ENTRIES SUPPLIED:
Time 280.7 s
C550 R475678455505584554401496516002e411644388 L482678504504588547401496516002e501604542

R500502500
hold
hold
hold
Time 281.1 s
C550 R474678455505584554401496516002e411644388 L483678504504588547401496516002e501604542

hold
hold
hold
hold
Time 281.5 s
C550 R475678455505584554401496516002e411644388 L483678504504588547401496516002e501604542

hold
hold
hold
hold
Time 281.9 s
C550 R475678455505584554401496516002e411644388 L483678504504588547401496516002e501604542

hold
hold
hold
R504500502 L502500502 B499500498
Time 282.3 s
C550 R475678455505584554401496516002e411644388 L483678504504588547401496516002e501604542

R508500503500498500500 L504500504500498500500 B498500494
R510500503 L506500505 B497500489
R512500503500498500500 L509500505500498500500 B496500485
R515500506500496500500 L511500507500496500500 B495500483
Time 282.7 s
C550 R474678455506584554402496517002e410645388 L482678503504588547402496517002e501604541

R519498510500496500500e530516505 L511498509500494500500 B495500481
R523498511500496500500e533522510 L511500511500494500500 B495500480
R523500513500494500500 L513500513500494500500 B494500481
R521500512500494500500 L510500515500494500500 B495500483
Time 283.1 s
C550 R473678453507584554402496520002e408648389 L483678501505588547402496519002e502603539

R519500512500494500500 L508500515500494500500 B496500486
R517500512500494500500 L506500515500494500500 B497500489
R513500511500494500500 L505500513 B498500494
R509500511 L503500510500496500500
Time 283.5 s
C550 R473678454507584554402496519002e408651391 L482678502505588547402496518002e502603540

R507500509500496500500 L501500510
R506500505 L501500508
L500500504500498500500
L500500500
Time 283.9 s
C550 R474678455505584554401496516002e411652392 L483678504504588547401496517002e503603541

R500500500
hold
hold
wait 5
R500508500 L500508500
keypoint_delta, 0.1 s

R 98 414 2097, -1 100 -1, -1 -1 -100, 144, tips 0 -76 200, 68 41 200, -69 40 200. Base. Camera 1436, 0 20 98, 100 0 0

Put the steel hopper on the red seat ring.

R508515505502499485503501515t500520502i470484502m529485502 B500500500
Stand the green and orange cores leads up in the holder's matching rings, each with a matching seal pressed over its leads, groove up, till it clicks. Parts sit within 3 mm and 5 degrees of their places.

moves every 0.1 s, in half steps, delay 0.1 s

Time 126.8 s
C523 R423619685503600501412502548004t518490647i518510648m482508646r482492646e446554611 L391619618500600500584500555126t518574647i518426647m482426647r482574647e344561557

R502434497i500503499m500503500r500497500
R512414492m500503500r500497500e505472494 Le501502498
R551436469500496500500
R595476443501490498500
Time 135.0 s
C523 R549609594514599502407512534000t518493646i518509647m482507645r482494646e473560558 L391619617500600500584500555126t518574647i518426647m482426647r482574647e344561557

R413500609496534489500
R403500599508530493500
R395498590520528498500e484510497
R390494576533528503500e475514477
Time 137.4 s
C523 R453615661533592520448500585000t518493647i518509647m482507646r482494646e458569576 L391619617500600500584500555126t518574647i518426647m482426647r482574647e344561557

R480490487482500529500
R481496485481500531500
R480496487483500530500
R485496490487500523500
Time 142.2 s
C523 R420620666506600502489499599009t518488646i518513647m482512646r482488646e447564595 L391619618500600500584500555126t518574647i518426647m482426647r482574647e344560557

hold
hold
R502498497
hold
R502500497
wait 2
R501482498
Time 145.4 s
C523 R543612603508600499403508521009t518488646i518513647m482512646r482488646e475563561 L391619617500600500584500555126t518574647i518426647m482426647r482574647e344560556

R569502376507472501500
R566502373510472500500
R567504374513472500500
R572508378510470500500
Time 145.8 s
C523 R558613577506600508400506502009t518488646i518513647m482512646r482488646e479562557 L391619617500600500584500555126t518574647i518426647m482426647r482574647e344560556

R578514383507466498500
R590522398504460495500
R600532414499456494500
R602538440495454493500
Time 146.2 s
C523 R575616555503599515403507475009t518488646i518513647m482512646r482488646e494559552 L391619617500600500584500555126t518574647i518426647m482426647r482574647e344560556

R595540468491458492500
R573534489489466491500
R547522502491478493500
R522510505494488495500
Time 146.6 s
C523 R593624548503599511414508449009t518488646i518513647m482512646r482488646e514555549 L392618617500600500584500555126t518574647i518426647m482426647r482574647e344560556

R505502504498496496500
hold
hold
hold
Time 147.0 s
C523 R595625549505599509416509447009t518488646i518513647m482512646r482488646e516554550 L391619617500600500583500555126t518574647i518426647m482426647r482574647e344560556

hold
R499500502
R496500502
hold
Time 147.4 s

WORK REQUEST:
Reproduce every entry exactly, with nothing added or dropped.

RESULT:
Time 280.7 s
C550 R475678455505584554401496516002e411644388 L482678504504588547401496516002e501604542

R500502500
hold
hold
hold
Time 281.1 s
C550 R474678455505584554401496516002e411644388 L483678504504588547401496516002e501604542

hold
hold
hold
hold
Time 281.5 s
C550 R475678455505584554401496516002e411644388 L483678504504588547401496516002e501604542

hold
hold
hold
hold
Time 281.9 s
C550 R475678455505584554401496516002e411644388 L483678504504588547401496516002e501604542

hold
hold
hold
R504500502 L502500502 B499500498
Time 282.3 s
C550 R475678455505584554401496516002e411644388 L483678504504588547401496516002e501604542

R508500503500498500500 L504500504500498500500 B498500494
R510500503 L506500505 B497500489
R512500503500498500500 L509500505500498500500 B496500485
R515500506500496500500 L511500507500496500500 B495500483
Time 282.7 s
C550 R474678455506584554402496517002e410645388 L482678503504588547402496517002e501604541

R519498510500496500500e530516505 L511498509500494500500 B495500481
R523498511500496500500e533522510 L511500511500494500500 B495500480
R523500513500494500500 L513500513500494500500 B494500481
R521500512500494500500 L510500515500494500500 B495500483
Time 283.1 s
C550 R473678453507584554402496520002e408648389 L483678501505588547402496519002e502603539

R519500512500494500500 L508500515500494500500 B496500486
R517500512500494500500 L506500515500494500500 B497500489
R513500511500494500500 L505500513 B498500494
R509500511 L503500510500496500500
Time 283.5 s
C550 R473678454507584554402496519002e408651391 L482678502505588547402496518002e502603540

R507500509500496500500 L501500510
R506500505 L501500508
L500500504500498500500
L500500500
Time 283.9 s
C550 R474678455505584554401496516002e411652392 L483678504504588547401496517002e503603541

R500500500
hold
hold
wait 5
R500508500 L500508500
keypoint_delta, 0.1 s

R 98 414 2097, -1 100 -1, -1 -1 -100, 144, tips 0 -76 200, 68 41 200, -69 40 200. Base. Camera 1436, 0 20 98, 100 0 0

Put the steel hopper on the red seat ring.

R508515505502499485503501515t500520502i470484502m529485502 B500500500
Stand the green and orange cores leads up in the holder's matching rings, each with a matching seal pressed over its leads, groove up, till it clicks. Parts sit within 3 mm and 5 degrees of their places.

moves every 0.1 s, in half steps, delay 0.1 s

Time 126.8 s
C523 R423619685503600501412502548004t518490647i518510648m482508646r482492646e446554611 L391619618500600500584500555126t518574647i518426647m482426647r482574647e344561557

R502434497i500503499m500503500r500497500
R512414492m500503500r500497500e505472494 Le501502498
R551436469500496500500
R595476443501490498500
Time 135.0 s
C523 R549609594514599502407512534000t518493646i518509647m482507645r482494646e473560558 L391619617500600500584500555126t518574647i518426647m482426647r482574647e344561557

R413500609496534489500
R403500599508530493500
R395498590520528498500e484510497
R390494576533528503500e475514477
Time 137.4 s
C523 R453615661533592520448500585000t518493647i518509647m482507646r482494646e458569576 L391619617500600500584500555126t518574647i518426647m482426647r482574647e344561557

R480490487482500529500
R481496485481500531500
R480496487483500530500
R485496490487500523500
Time 142.2 s
C523 R420620666506600502489499599009t518488646i518513647m482512646r482488646e447564595 L391619618500600500584500555126t518574647i518426647m482426647r482574647e344560557

hold
hold
R502498497
hold
R502500497
wait 2
R501482498
Time 145.4 s
C523 R543612603508600499403508521009t518488646i518513647m482512646r482488646e475563561 L391619617500600500584500555126t518574647i518426647m482426647r482574647e344560556

R569502376507472501500
R566502373510472500500
R567504374513472500500
R572508378510470500500
Time 145.8 s
C523 R558613577506600508400506502009t518488646i518513647m482512646r482488646e479562557 L391619617500600500584500555126t518574647i518426647m482426647r482574647e344560556

R578514383507466498500
R590522398504460495500
R600532414499456494500
R602538440495454493500
Time 146.2 s
C523 R575616555503599515403507475009t518488646i518513647m482512646r482488646e494559552 L391619617500600500584500555126t518574647i518426647m482426647r482574647e344560556

R595540468491458492500
R573534489489466491500
R547522502491478493500
R522510505494488495500
Time 146.6 s
C523 R593624548503599511414508449009t518488646i518513647m482512646r482488646e514555549 L392618617500600500584500555126t518574647i518426647m482426647r482574647e344560556

R505502504498496496500
hold
hold
hold
Time 147.0 s
C523 R595625549505599509416509447009t518488646i518513647m482512646r482488646e516554550 L391619617500600500583500555126t518574647i518426647m482426647r482574647e344560556

hold
R499500502
R496500502
hold
Time 147.4 s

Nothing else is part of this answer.